Cryptosporidium is a genus of coccidian intestinal protozoan parasites that can cause severe (and sometimes even fatal) watery diarrhea in immunocompromised patients. They may also give rise to prolonged but self-limiting diarrheal disease in immunocompetent patients. This type of disease is known as intestinal cryptosporidiosis, and it represents a significant public health issue in both developing and developed countries.
A large number of studies have aimed at developing satisfactory therapeutic approaches for cryptosporidiosis, especially in patients with acquired immune deficiency syndrome (AIDS). Even though antiparasitic activity was demonstrated for several different agents, clinical outcomes are often not as good as expected.
Supportive treatment is a pivotal component in the management of cryptosporidiosis. As in the treatment of other causes of diarrhea, replacing fluids and electrolytes is a critical initial step in the proper management. Although oral rehydration is preferred, severely ill patients may require isotonic parenteral fluids that include potassium, sodium, glucose and bicarbonate.

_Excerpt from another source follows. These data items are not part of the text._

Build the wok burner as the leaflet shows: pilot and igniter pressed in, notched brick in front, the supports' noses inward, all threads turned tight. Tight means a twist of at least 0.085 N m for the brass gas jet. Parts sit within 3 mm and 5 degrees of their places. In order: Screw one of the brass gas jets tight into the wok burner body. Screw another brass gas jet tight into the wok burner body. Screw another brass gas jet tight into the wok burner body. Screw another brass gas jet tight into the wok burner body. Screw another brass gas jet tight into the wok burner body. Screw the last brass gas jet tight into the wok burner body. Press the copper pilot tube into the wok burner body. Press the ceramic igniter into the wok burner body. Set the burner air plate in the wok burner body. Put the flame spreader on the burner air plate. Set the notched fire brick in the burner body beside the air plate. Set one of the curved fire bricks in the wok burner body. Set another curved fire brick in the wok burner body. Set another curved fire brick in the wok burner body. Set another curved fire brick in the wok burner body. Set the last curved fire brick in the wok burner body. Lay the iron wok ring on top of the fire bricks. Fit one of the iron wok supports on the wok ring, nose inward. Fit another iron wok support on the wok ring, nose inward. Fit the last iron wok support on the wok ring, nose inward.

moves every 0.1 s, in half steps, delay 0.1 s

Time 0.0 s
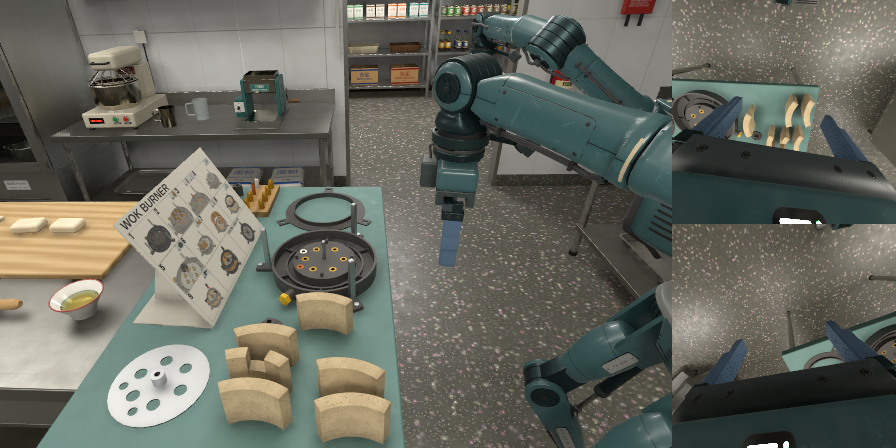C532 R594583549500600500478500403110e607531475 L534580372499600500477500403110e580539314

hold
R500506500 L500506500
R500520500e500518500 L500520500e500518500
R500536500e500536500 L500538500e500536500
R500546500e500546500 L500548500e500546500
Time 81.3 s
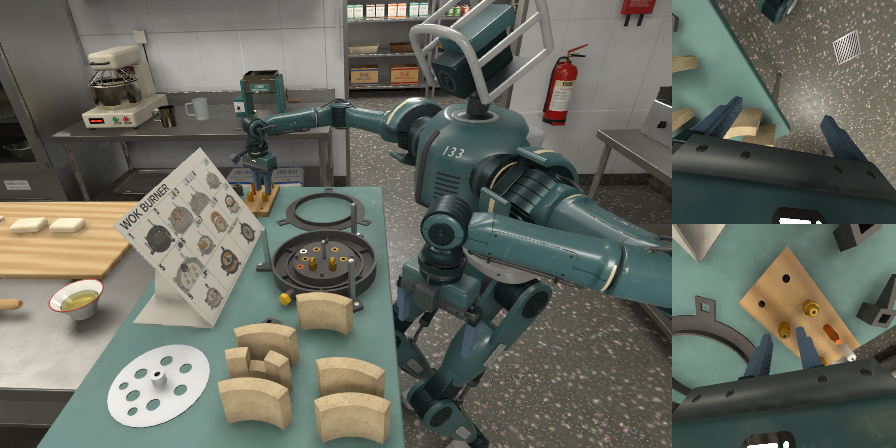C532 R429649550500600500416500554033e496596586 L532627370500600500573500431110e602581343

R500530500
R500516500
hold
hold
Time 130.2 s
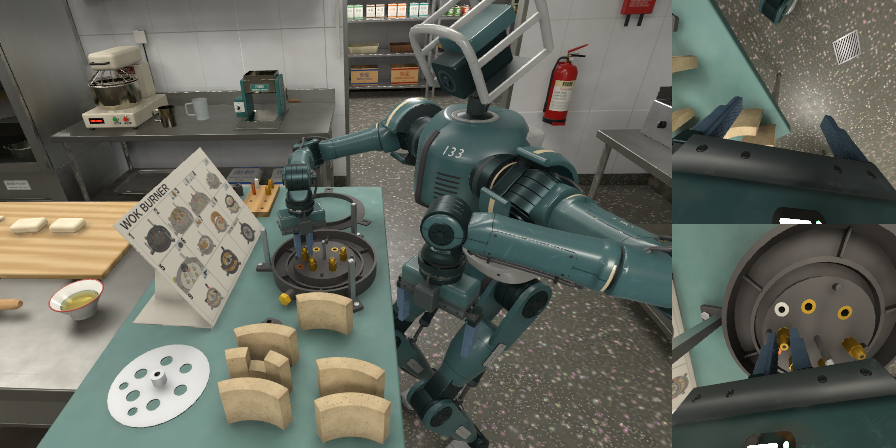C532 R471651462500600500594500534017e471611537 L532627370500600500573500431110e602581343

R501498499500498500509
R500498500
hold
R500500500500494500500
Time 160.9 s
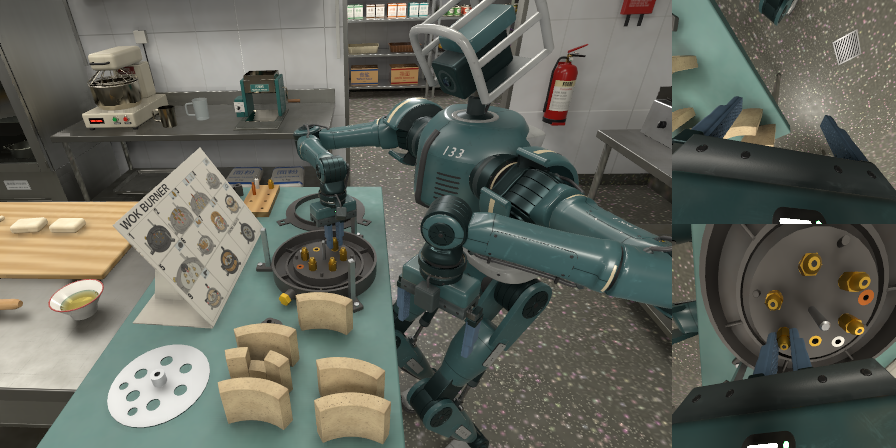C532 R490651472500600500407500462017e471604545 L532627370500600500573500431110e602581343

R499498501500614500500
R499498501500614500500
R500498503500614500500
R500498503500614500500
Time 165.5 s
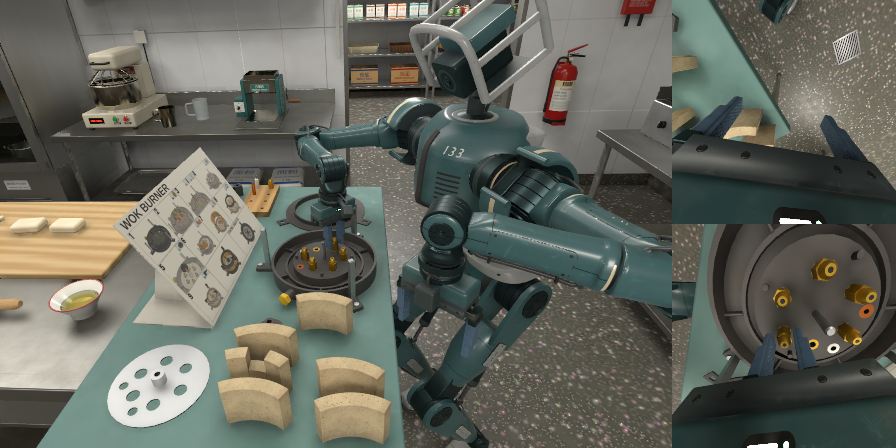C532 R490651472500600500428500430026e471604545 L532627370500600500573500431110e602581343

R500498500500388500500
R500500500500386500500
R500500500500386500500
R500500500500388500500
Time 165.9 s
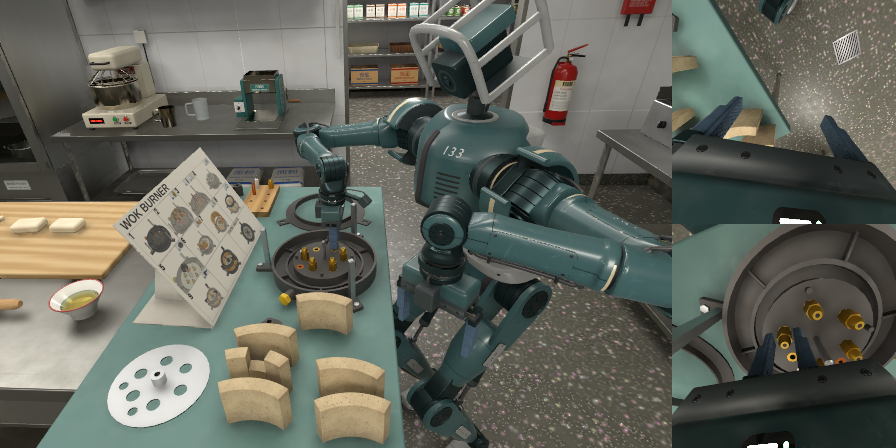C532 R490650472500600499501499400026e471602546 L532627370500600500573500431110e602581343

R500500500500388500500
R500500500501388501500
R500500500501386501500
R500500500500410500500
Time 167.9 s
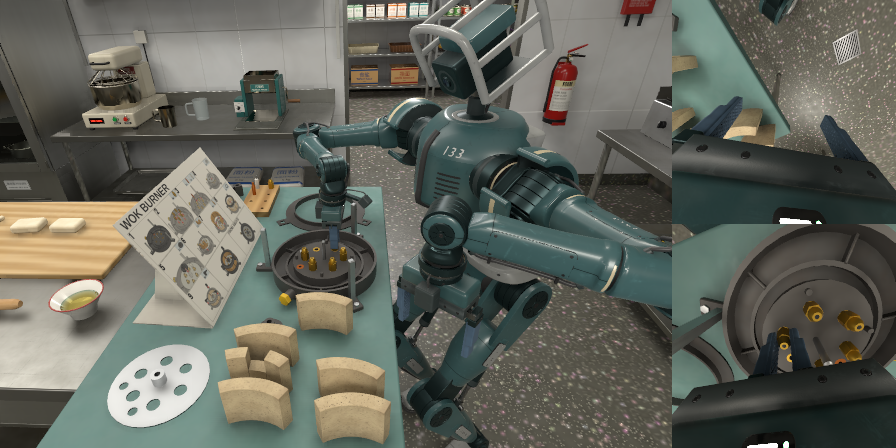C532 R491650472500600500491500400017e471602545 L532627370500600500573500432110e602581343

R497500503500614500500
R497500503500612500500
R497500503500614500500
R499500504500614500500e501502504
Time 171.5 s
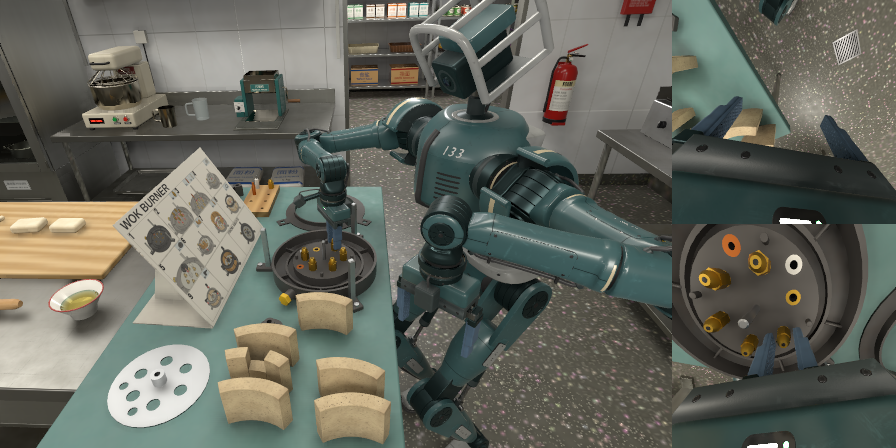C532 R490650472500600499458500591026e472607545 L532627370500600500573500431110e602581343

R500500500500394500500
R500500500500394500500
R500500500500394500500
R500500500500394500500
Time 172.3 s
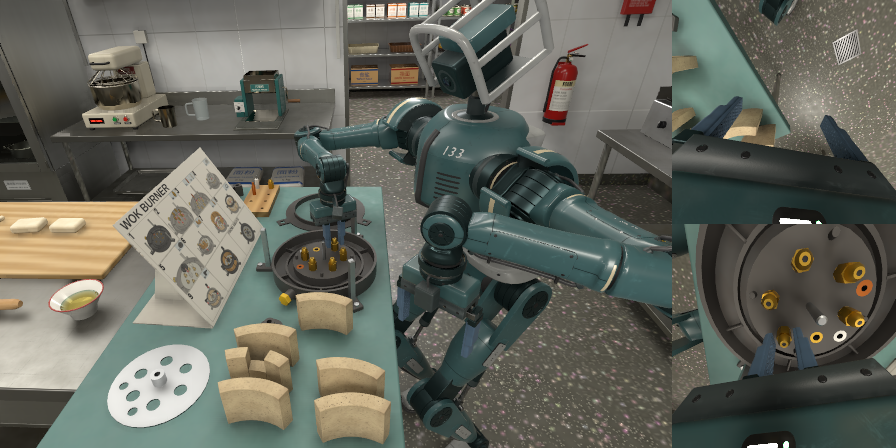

Furthermore, as cryptosporidiosis is characterized by a preferential loss of mature epithelial cells at the tips of the intestinal villi, enzymes that are expressed on these cells (including lactase) are lost. Therefore supportive care should also encompass a lactose-free diet till the villous cells grow back.
Antimotility agents also play a key role in the therapy of intestinal cryptosporidiosis. Opiates are usually used as the initial approach, whereas loperamide may ameliorate symptoms, but is of limited value in severe disease. Biliary involvement usually requires specific surgical interventions.
For immunodeficient individuals, restoration of the adequate immune response should be pursued. A single therapeutic approach that shows a substantial effect on cryptosporidiosis in patients with AIDS is antiretroviral therapy that leads to recovery of the CD4 T lymphocyte count. This lends additional support to the hypothesis that cellular immunity is of paramount importance in the clearance of Cryptosporidium infection.
The role of antiparasitic treatment in cryptosporidiosis has been difficult to demonstrate, and attempts at drug screening for anti-cryptosporidial activity have shown limited success, both in vitro and in animal models. Furthermore, no agent has yet proved to be of reliable curative value in gravely immunocompromised patients.
The thiazole compound nitazoxanide is a broad-spectrum antiparasitic drug, and is currently the only agent approved by the US Food and Drug Administration (FDA) for the treatment of cryptosporidiosis. This drug has the ability to improve clinical and microbiological cure rates, as well as to decrease the severity and duration of symptoms in immunocompetent individuals.
Some other thiazole compounds have shown in vitro activity against Cryptosporidium parvum and may be potential candidates for future drug therapy. As the effectiveness is lower in HIV-infected patients, a combination of antiparasitic and antiretroviral therapy may exert additional antiparasitic activity, especially when protease inhibitors are used.
Macrolide antibiotics (including azithromycin, spiramycin, roxithromycin, and clarithromcyin) show activity against Cryptosporidium to some extent. Furthermore, there are anecdotal reports on the successful usage of immunoglobulin preparations in the treatment of patients with chronic cryptosporidiosis.
The publication of the genomes for Cryptosporidium hominis and Cryptosporidium parvum has contributed to the identification of a panoply of novel targets for chemotherapy. For example, it has been shown that parasites of the phylum Apicomplexa have calcium-dependent protein kinases. Consequently, inhibitors of these kinases are currently being studied to define their potential as antiparasitic agents.